For high dimensional gene expression data, one important goal is to identify a small number of genes that are associated with progression of the disease or survival of the patients. In this paper, we consider the problem of variable selection for multivariate survival data. We propose an estimation procedure for high dimensional accelerated failure time (AFT) models with bivariate censored data. The method extends the Buckley-James method by minimizing a penalized \(L_2\) loss function with a penalty function induced from a bivariate spike-and-slab prior specification. In the proposed algorithm, censored observations are imputed using the Kaplan-Meier estimator, which avoids a parametric assumption on the error terms. Our empirical studies demonstrate that the proposed method provides better performance compared to the alternative procedures designed for univariate survival data regardless of whether the true events are correlated or not, and conceptualizes a formal way of handling bivariate survival data for AFT models. Findings from the analysis of a myeloma clinical trial using the proposed method are also presented.

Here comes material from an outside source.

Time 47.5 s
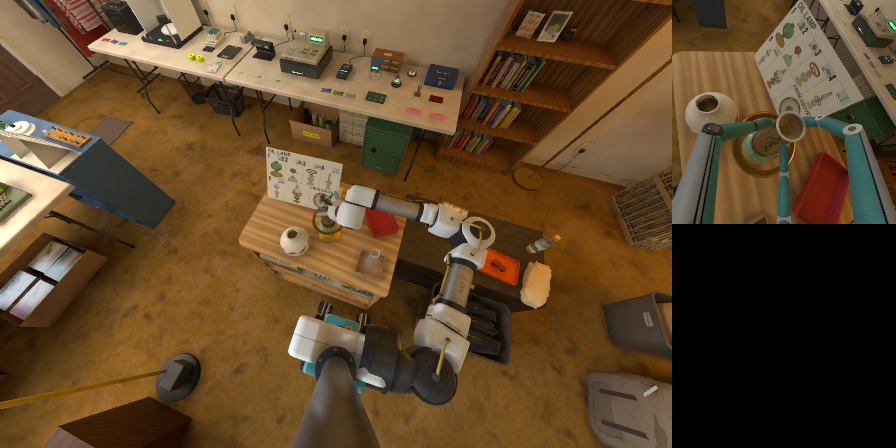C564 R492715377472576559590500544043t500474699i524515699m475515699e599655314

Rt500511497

对于高维基因表达数据，一个重要目标是识别少数与疾病进展或患者生存相关的基因。在本文中，我们考虑了多变量生存数据的变量选择问题。我们提出了一种具有双变量删失数据的高维加速故障时间 (AFT) 模型的估计程序。该方法通过最小化惩罚\(L_2\)扩展了 Buckley-James 方法具有从双变量尖峰和平板先验规范诱导的惩罚函数的损失函数。在所提出的算法中，使用 Kaplan-Meier 估计器估算删失的观测值，这避免了对误差项的参数假设。我们的实证研究表明，无论真实事件是否相关，与为单变量生存数据设计的替代程序相比，所提出的方法都提供了更好的性能，并概念化了处理 AFT 模型的双变量生存数据的正式方法。还介绍了使用所提出的方法分析骨髓瘤临床试验的结果。